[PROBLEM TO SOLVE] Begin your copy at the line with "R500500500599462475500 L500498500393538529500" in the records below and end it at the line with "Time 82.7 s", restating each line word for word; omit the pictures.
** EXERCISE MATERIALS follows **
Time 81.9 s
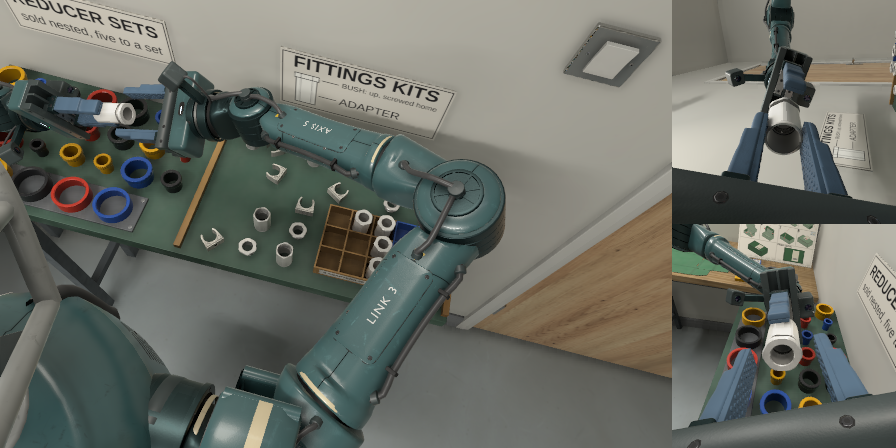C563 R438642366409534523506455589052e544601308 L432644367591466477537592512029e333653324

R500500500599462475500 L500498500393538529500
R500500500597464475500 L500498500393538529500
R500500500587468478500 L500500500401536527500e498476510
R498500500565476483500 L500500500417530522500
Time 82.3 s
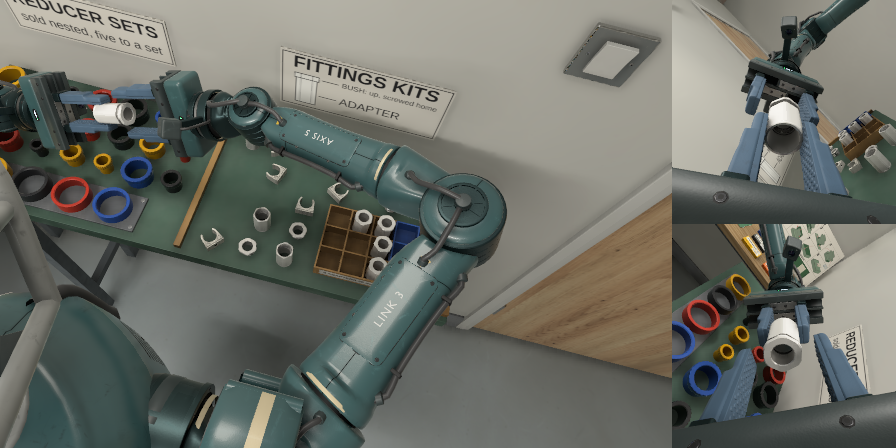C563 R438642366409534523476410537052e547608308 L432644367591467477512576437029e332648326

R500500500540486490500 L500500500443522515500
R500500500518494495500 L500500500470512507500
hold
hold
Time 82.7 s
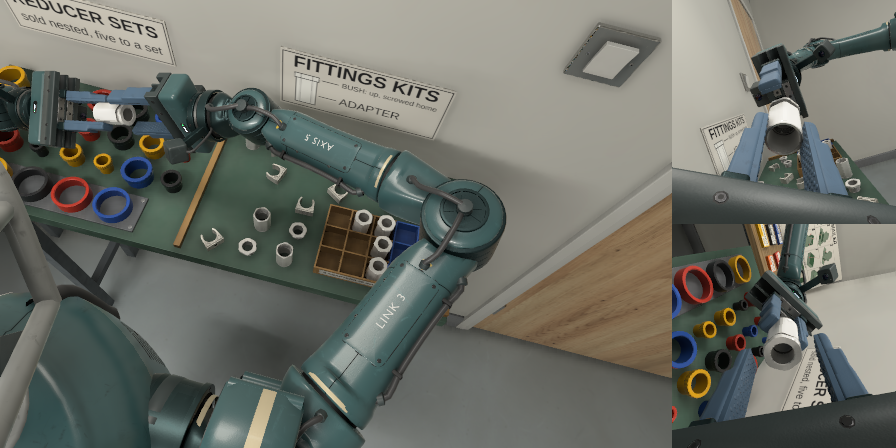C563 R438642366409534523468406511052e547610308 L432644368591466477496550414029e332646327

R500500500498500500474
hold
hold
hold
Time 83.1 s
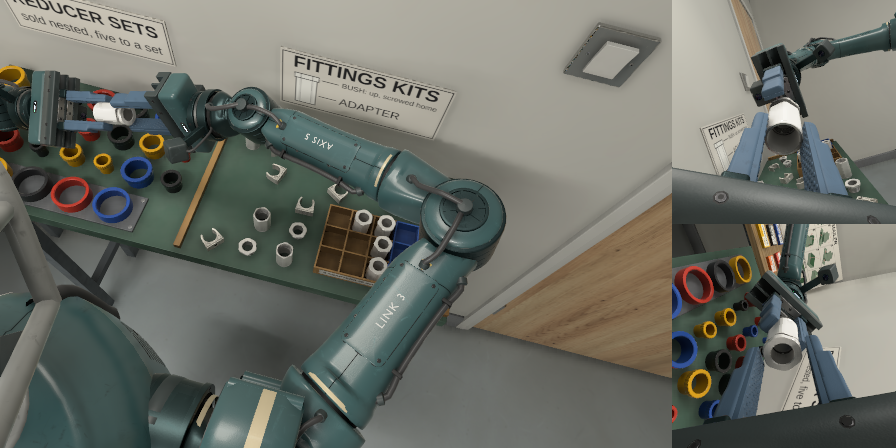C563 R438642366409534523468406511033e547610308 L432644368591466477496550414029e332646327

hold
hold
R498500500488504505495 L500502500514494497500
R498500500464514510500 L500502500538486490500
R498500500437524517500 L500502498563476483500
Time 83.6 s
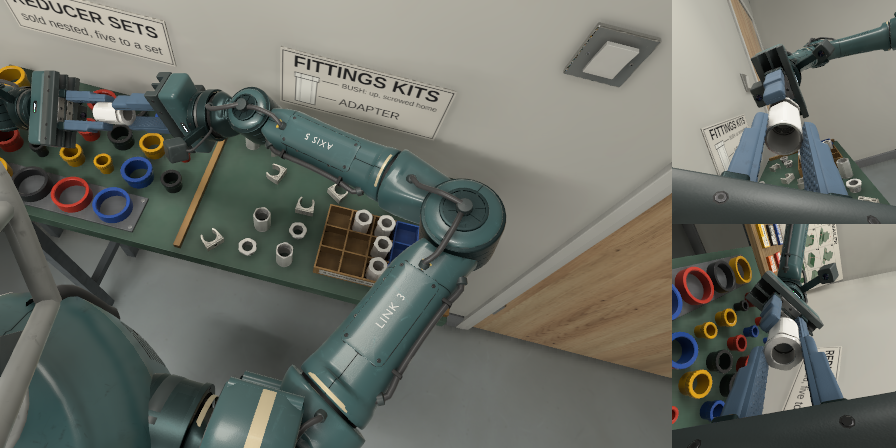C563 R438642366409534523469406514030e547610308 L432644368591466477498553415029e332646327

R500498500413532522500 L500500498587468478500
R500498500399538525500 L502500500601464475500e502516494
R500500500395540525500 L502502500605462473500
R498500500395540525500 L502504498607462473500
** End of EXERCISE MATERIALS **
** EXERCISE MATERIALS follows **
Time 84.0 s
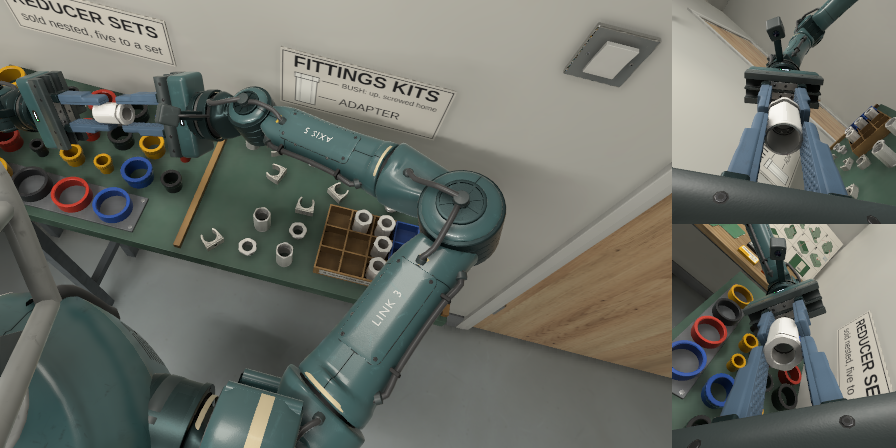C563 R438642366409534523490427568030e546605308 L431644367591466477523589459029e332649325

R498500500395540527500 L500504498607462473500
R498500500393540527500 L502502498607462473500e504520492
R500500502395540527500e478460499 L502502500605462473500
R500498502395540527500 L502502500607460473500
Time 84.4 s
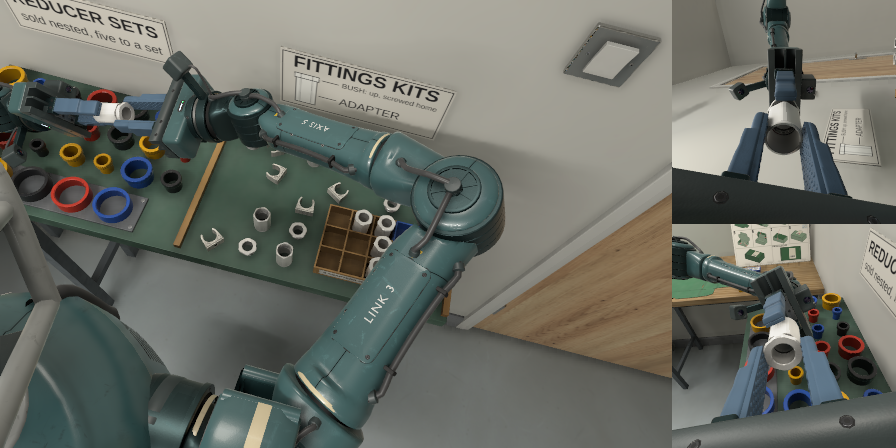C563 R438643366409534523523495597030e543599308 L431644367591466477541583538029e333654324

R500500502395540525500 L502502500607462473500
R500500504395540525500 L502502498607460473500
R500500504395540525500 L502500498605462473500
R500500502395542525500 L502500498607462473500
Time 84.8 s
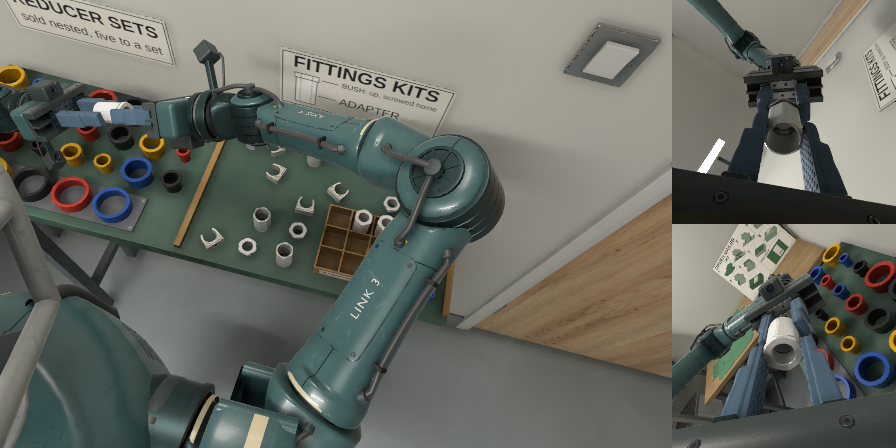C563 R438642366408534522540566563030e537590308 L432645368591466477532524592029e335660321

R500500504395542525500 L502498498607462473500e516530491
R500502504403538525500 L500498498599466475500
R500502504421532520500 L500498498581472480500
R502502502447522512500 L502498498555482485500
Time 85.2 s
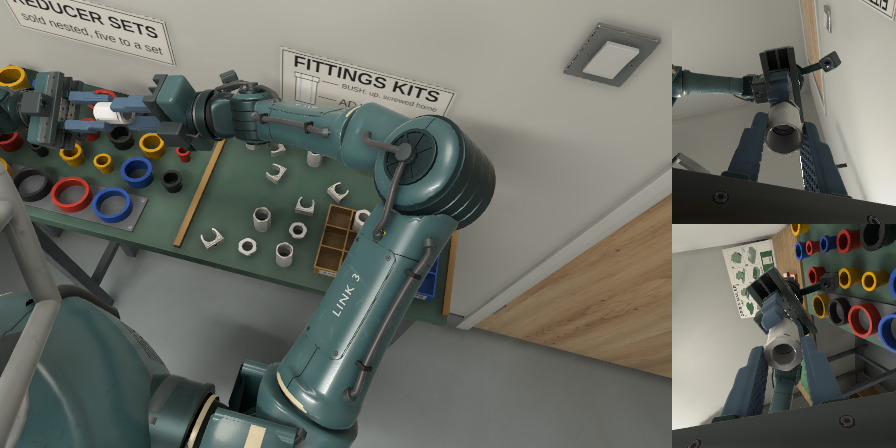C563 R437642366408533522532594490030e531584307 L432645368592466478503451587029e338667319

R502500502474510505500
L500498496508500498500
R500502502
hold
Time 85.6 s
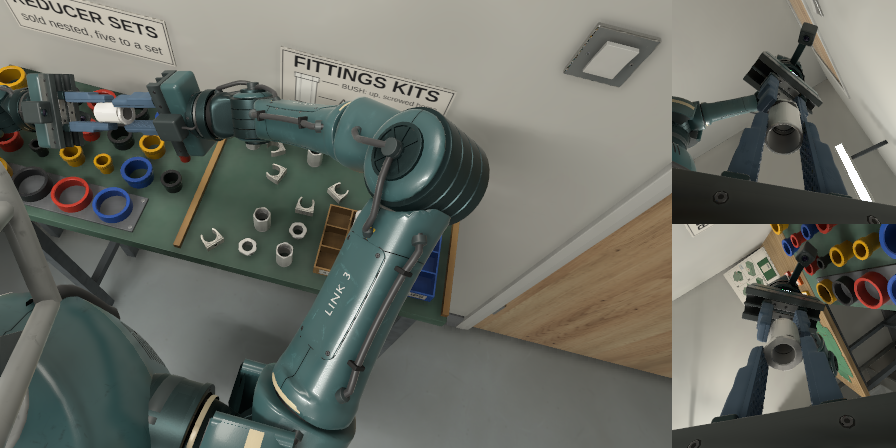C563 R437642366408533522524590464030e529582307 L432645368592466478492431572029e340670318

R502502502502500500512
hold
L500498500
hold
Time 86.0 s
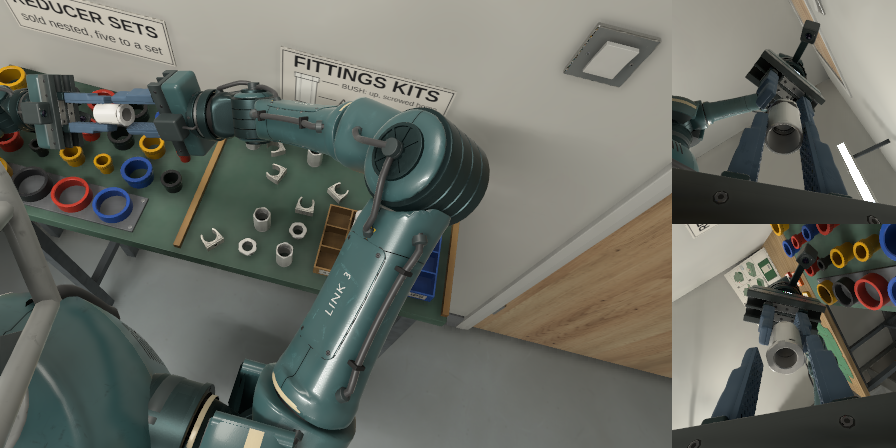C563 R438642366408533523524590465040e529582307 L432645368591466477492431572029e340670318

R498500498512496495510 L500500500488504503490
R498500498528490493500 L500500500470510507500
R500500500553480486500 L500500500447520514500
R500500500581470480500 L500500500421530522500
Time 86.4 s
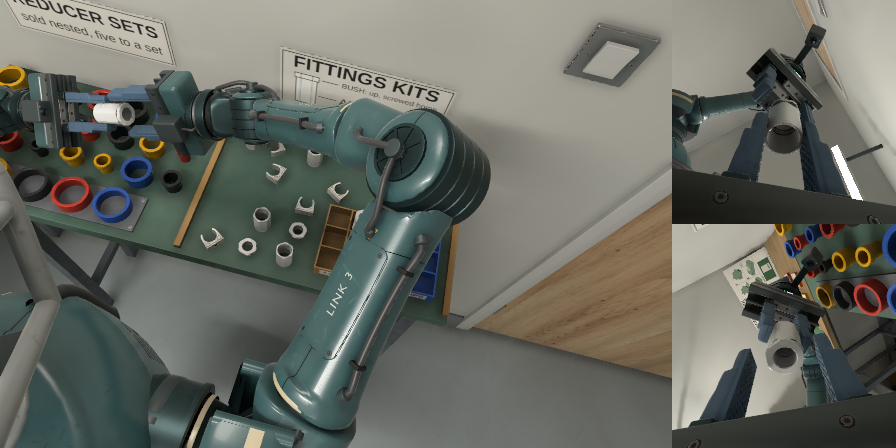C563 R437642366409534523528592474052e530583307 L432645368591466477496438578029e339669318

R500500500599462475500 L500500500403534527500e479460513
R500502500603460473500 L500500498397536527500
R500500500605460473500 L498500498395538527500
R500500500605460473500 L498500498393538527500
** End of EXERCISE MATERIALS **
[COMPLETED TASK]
R500500500599462475500 L500498500393538529500
R500500500597464475500 L500498500393538529500
R500500500587468478500 L500500500401536527500e498476510
R498500500565476483500 L500500500417530522500
Time 82.3 s
C563 R438642366409534523476410537052e547608308 L432644367591467477512576437029e332648326

R500500500540486490500 L500500500443522515500
R500500500518494495500 L500500500470512507500
hold
hold
Time 82.7 s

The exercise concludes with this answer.